Dados apresentados apontam que 151 batedores foram notificados para regularizar sua situação junto à Vigilância Sanitária. Desses, 82 compareceram ao órgão, mas apenas 12 conseguiram concluir todas as exigências necessárias para o funcionamento regular. Segundo o coordenador, há resistência por parte de parte dos trabalhadores, além da variação no número de batedores ao longo do ano, influenciada pela sazonalidade da produção do açaí, o que dificulta a fiscalização.

Ele destacou ainda que ações mais rigorosas têm surtido efeito, como a operação realizada em parceria com o Ministério Público, que resultou na apreensão de equipamentos inadequados para a manipulação do fruto. Atualmente, as fiscalizações específicas ocorrem apenas às sextas-feiras, em razão da alta demanda de outras atividades da Vigilância Sanitária. 
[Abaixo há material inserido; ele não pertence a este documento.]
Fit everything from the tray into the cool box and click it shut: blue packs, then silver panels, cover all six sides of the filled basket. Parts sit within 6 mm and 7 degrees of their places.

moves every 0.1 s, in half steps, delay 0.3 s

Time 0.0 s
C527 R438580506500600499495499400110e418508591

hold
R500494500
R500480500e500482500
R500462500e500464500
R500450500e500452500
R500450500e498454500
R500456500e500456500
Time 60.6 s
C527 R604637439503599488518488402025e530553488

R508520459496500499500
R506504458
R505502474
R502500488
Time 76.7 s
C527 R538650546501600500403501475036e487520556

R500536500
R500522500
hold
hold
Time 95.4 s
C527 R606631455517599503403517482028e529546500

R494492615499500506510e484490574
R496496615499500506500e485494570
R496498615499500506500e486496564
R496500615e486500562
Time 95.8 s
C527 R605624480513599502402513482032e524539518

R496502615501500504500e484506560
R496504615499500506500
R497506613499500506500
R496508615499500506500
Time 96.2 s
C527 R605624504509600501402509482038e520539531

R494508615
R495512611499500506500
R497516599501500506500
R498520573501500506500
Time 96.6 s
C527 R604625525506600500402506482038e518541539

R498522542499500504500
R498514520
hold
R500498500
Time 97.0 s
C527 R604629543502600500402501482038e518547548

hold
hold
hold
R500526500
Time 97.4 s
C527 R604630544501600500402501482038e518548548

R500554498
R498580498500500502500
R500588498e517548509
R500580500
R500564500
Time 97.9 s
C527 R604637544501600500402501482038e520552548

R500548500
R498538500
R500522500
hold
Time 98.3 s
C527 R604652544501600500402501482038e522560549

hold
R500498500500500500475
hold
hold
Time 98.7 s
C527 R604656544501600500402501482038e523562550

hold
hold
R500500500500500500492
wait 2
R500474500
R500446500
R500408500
O coordenador ressaltou, no entanto, o interesse na criação de uma comissão exclusiva para intensificar o controle da manipulação e comercialização do açaí no município.

Encaminhamentos

Ao final da reunião, o Ministério Público definiu encaminhamentos para o acompanhamento das medidas discutidas: 

  • Realização de reunião ampliada com órgãos municipais e estaduais para discutir a criação de Comissão de Fiscalização do açaí;
  • Expedição de ofícios-convite aos participantes, com envio de resumo do procedimento;
  • Agendamento da reunião para o dia 30 de abril, com debate sobre campanhas educativas sobre riscos do consumo de açaí irregular e Doença de Chagas;
  • Apoio à realização de operação conjunta de fiscalização com a Vigilância Sanitária e o NUCON;
  • Proposta de reuniões periódicas com batedores de açaí;
  • Solicitação de informações à Secretaria de Saúde sobre batedores irregulares;
  • Prazo de 5 dias para envio da lista de empresas que atuam com açaí no município.